Por Ricardo Novais
Centro da cidade. Pandemia. Passei em frente a uma livraria, comprei um livro. Entrei no metrô e coloquei-me a folheá-lo. Livro estranho! Comecei a rir. Como podia aquilo? Um cara se transformando em uma barata?
Saltei na estação das prostitutas. Andei duas quadras ofegante dentro da máscara: andando, lendo e tropeçando no lixo humano jogado na calçada. Cheguei à minha casa, joguei-me no sofá. Toda a sujeira do vírus das ruas estava em mim. Abri uma garrafa de cerveja, continuei devorando o livro; um homem que virou uma barata...
Alguns minutos se passaram, chegou uma mensagem:
"Fala, Samuel, seu veado; vamos sair para tomar umas cervejas por aí?".
Era o Beto, o cara vivia nos botecos e puteiros mais pulguentos. Eu respondi para ele que ia, e ia mesmo, apesar da pandemia, mas fiquei foi lendo o livro do cara que virou uma barata. Li até o fim.

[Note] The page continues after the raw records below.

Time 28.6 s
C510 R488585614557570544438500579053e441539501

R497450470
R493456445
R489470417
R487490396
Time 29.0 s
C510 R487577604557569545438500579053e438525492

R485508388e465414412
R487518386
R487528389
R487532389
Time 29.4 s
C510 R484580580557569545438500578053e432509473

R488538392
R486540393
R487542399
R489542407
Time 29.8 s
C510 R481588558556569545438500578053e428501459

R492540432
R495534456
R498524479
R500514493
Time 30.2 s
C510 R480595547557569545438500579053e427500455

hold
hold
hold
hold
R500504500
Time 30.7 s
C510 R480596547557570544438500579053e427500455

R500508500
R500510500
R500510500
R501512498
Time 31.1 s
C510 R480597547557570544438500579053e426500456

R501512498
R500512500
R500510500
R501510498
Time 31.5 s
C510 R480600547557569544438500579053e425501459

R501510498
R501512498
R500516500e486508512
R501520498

Tomei banho, olhando para ver se encontrava alguma barata no chão, ou mesmo uma mosca varejeira no ar, um inseto qualquer naquele banheiro; não vi nada. Acabei de me vestir, matei a cerveja quente e sai de carro. O carro quebrou na rua debaixo, deixei-o lá e fui andando pelo bairro.

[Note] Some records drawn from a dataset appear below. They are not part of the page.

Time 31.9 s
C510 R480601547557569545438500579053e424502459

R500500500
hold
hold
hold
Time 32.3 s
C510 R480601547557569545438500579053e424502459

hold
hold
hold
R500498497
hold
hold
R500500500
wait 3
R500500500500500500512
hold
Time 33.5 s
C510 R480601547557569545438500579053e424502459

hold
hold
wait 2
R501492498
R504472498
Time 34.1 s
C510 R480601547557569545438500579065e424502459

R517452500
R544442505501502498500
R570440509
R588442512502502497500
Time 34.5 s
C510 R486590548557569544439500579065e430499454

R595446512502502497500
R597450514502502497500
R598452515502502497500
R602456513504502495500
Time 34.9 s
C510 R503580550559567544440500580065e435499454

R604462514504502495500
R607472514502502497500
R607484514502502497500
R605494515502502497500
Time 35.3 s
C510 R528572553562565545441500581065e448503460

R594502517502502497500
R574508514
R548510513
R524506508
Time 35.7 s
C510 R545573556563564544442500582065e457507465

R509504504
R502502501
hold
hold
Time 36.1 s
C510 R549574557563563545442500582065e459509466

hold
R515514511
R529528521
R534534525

Ao virar a esquina, percebi um assalto à mão armada. Dois homens em uma moto estavam atirando em outro sujeito dentro de um carro preto e roubando uma maleta. Abaixei-me, por impulso, tentando me esconder. Não me viram, a rua estava deserta e escura como se todos ainda estivessem se protegendo numa pandemia. Não estavam. De repente, um silêncio urbano; um barulho surdo tomou conta do bairro, da cidade. Levantei-me. Aproximei-me do veículo, desligado, estacionado ao meio-fio. Ao olhar para dentro do carro, vi que um homem de meia-idade, de terno e gravata, estava sangrando pelo lado esquerdo do rosto. Ele respirava; estava vivo ainda, de máscara, mas eram os últimos momentos daquele desgraçado, pensei.

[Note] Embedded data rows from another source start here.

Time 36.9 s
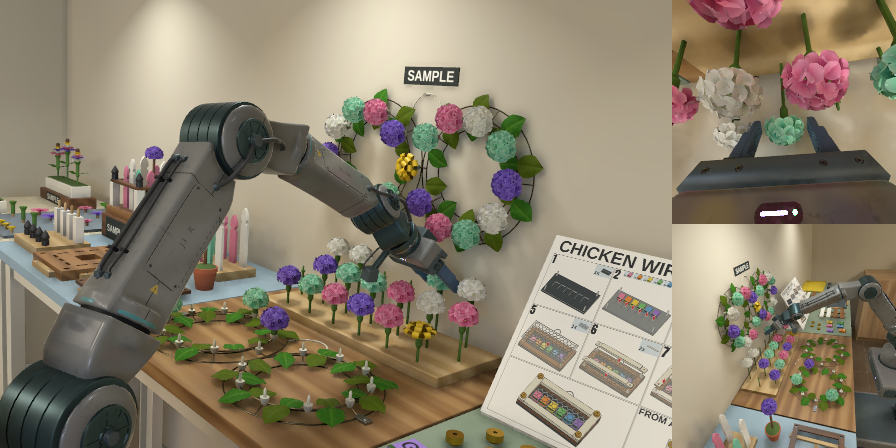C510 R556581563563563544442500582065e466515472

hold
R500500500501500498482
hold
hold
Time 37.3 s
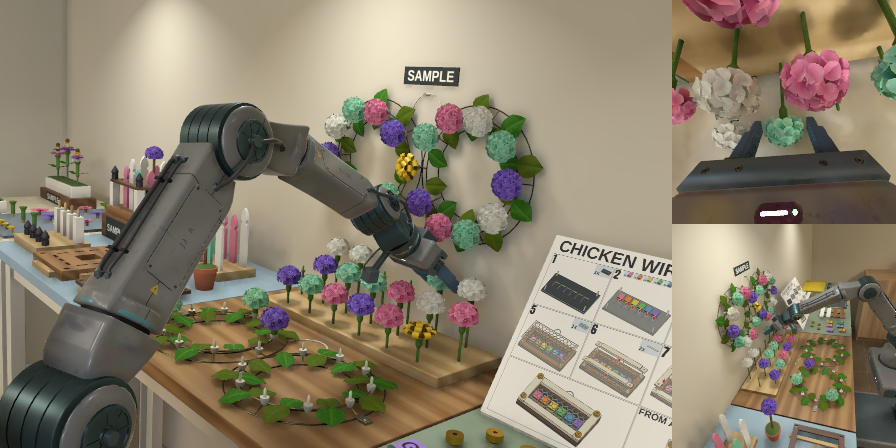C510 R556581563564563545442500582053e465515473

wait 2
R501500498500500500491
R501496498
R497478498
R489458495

O homem ferido levantou uma das mãos, gemeu de forma estranha e se sacudiu violentamente. Lembrei-me do livro que tinha lido poucos minutos antes; seria possível, caro amigo leitor indiscreto à alma e querida leitora investigadora psicológica, que aquele homem estivesse se transformando em uma barata, um grande inseto humano?
Pensei em ligar para a polícia ou para o SAMU, mas não liguei. Ainda havia uma pandemia virulenta. Ergui-me, devagar, virei de costas e fui andando em direção ao retumbante silêncio urbano.